I am not averse to diving with my Blancpain Bathyscaphe, and I have. But when I do, it’s more out of a sense of smugness, a private moment of wearing something precious in a very unprecious setting. The Tornek-Rayville on the other hand elicits the exact opposite feeling, like when you’re lying in your tent during a rainstorm, smiling because you know the gear you packed is perfectly dialed in.
The elephant in the room, of course, with the Tornek-Rayville, is the name. It inspires debate surrounding so called “homage” watches, name appropriation, and zombie brands. A little background first: the original Tornek-Rayville, was made by the Swiss brand, Rayville S.A. (a phonetic anagram of the company’s home village, Villeret—“Rayville”), a company that also made Blancpains and some other department store watches. But there was a problem: the dive watch had to be “Americanized” to be procured for US military use. In order to get around a “buy American” government regulation, the New York-based watch importer, Allen V. Tornek, added his name to the watch and then, with some American parts and assembly to make it acceptable, it could be sold to the Pentagon.
So, in reality, the original Tornek-Rayville TR-900 was a watch assembled by Rayville S.A. with an off-the-shelf Schild movement, then branded Tornek-Rayville. Not so dissimilar to the new TR-660, that has a Seiko movement instead of a Schild, is assembled in Japan, regulated and QC’d in the US and then branded Tornek-Rayville. The original Tornek-Rayville name only lasted as long as that first run of watches bought for, and issued to, Navy divers in the early ‘60s. Yet the name has lived on in horological legend ever since. I think it’s perfectly fine to revive it in order to build a watch that carries forth the original spirit. If Blancpain (or some Tornek descendants) really wanted to do it, I assume they’d have done so by now anyway.

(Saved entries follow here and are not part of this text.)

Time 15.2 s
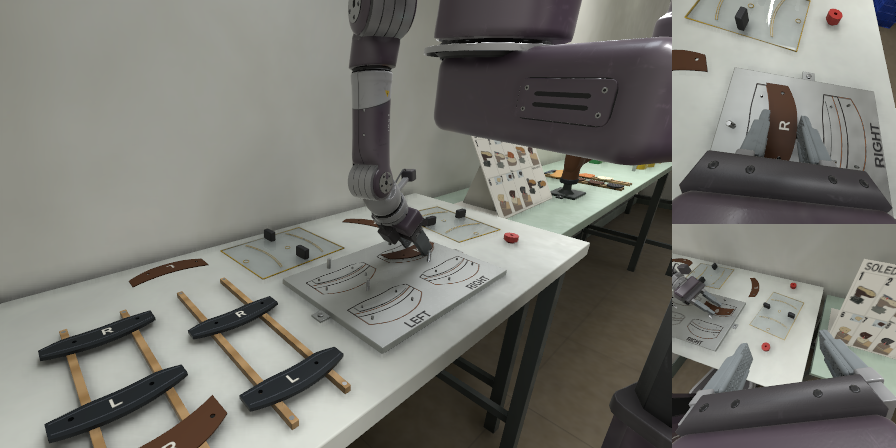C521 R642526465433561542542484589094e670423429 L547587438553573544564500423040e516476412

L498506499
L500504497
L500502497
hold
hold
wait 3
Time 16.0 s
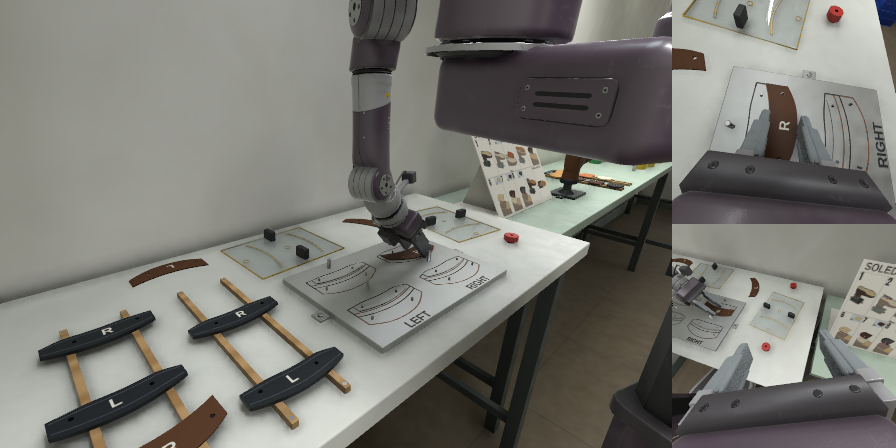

I haven’t dived with the TR-660 but I’m sure I will one day. I’m sure I’ll do a lot of things with this watch. Some will be dangerous, exotic, and adventuresome, but most will not be. There will also be gardening and hiking and car repair. And the watch will handle it all with no drama, gaining a few scratches perhaps, keeping time along the way, but probably simply fading into the background like a good honest tool watch should. Just like the original. Is the new TR-660 better than the old TR-900? I call it a draw. OK, maybe the new one is better, simply because you can actually buy one and won’t cost you a year’s salary.
"go ahead and wear those others, but when you’re ready to get down to business I’ll be here waiting." 👏👏👏
Good stuff! I can second the comment on Bills tuning of the movements, my MKII is easily the most accurate mechanical watch in the quiver, maybe even better than the quartz ones. If I hadn’t pulled the trigger on a SPB143 last year, this one would have been a no brainer. Currently waiting for the Paradives to restock, or maybe troll for an Adanac on the ‘bay…
Thanks for the continued good content!